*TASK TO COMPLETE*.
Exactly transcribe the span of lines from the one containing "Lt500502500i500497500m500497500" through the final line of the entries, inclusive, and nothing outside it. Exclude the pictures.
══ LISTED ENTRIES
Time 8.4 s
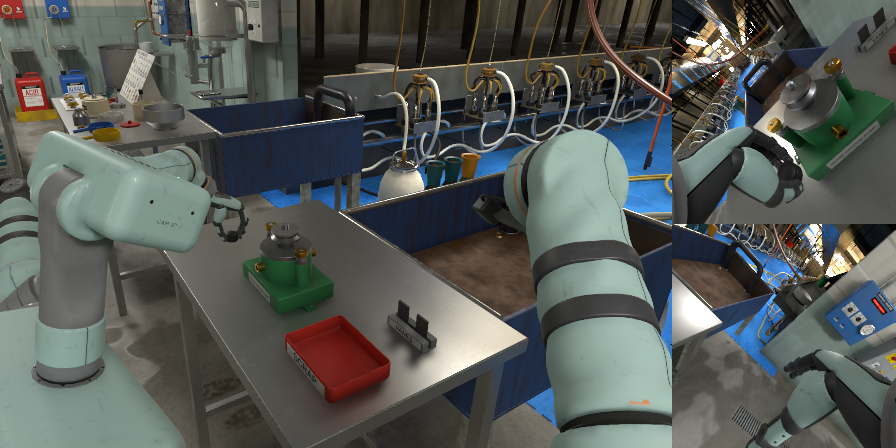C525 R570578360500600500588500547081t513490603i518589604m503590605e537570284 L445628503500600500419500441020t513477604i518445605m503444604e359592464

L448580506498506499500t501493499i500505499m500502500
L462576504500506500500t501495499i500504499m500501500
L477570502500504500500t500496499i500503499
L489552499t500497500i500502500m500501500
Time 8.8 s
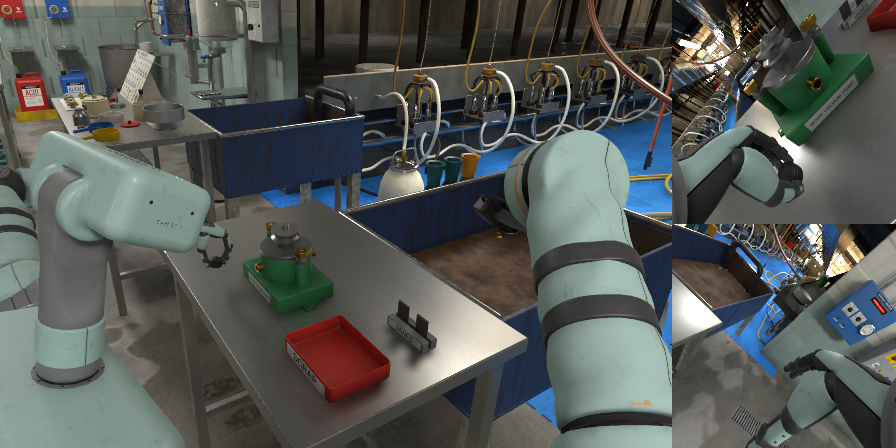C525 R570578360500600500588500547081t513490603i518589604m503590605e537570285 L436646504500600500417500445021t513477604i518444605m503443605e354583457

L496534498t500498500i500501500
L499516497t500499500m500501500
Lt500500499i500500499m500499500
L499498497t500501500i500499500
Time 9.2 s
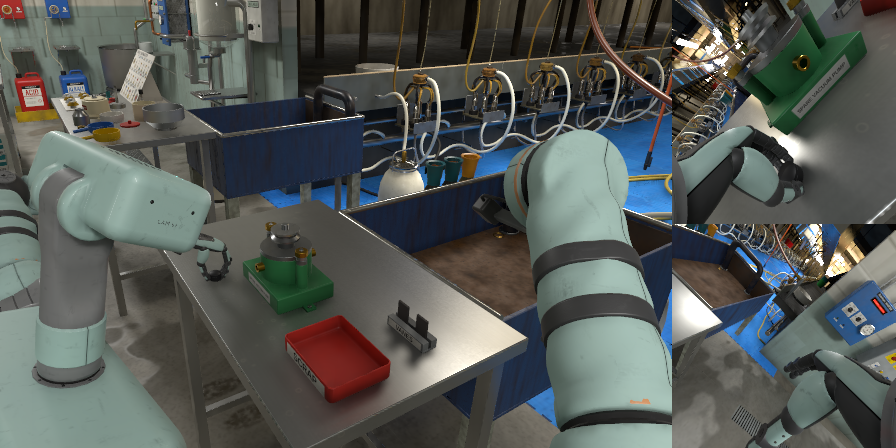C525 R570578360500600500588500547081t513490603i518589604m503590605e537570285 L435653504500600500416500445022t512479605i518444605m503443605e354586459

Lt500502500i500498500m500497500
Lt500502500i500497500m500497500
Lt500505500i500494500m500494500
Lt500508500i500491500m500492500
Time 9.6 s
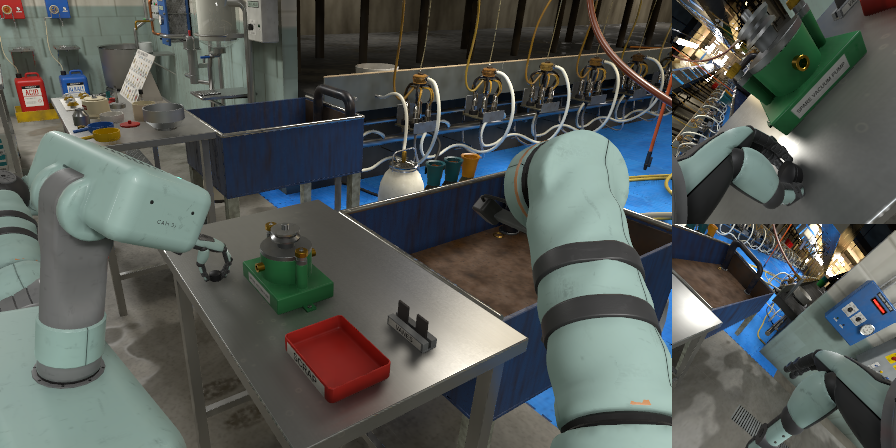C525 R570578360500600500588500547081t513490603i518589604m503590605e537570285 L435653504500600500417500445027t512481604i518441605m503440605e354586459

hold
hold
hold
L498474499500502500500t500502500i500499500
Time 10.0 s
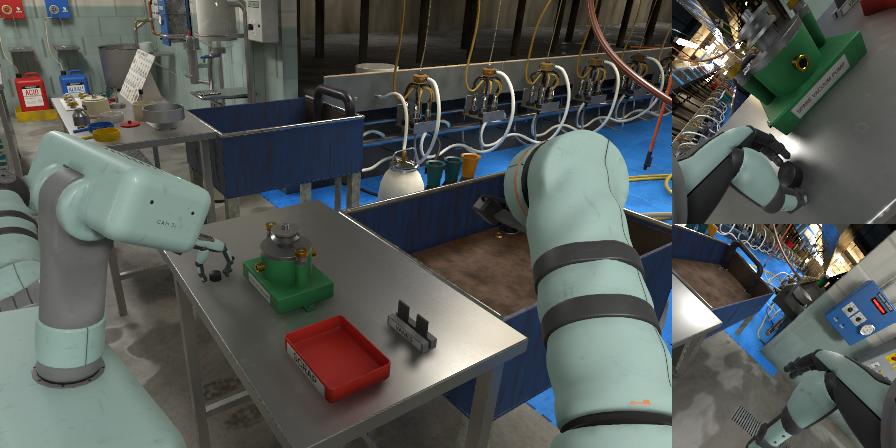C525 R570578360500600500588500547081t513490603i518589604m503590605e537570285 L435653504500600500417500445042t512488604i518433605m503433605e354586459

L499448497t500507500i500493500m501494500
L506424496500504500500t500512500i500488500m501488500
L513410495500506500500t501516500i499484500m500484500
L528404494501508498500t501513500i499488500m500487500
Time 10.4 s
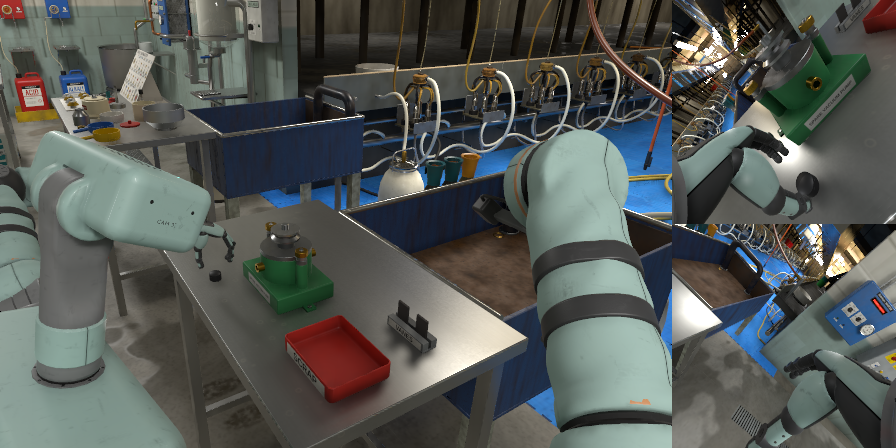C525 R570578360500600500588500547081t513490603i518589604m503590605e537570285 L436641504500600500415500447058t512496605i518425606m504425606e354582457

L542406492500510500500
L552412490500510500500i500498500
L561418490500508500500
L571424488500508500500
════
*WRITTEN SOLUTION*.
Lt500502500i500497500m500497500
Lt500505500i500494500m500494500
Lt500508500i500491500m500492500
Time 9.6 s
C525 R570578360500600500588500547081t513490603i518589604m503590605e537570285 L435653504500600500417500445027t512481604i518441605m503440605e354586459

hold
hold
hold
L498474499500502500500t500502500i500499500
Time 10.0 s
C525 R570578360500600500588500547081t513490603i518589604m503590605e537570285 L435653504500600500417500445042t512488604i518433605m503433605e354586459

L499448497t500507500i500493500m501494500
L506424496500504500500t500512500i500488500m501488500
L513410495500506500500t501516500i499484500m500484500
L528404494501508498500t501513500i499488500m500487500
Time 10.4 s
C525 R570578360500600500588500547081t513490603i518589604m503590605e537570285 L436641504500600500415500447058t512496605i518425606m504425606e354582457

L542406492500510500500
L552412490500510500500i500498500
L561418490500508500500
L571424488500508500500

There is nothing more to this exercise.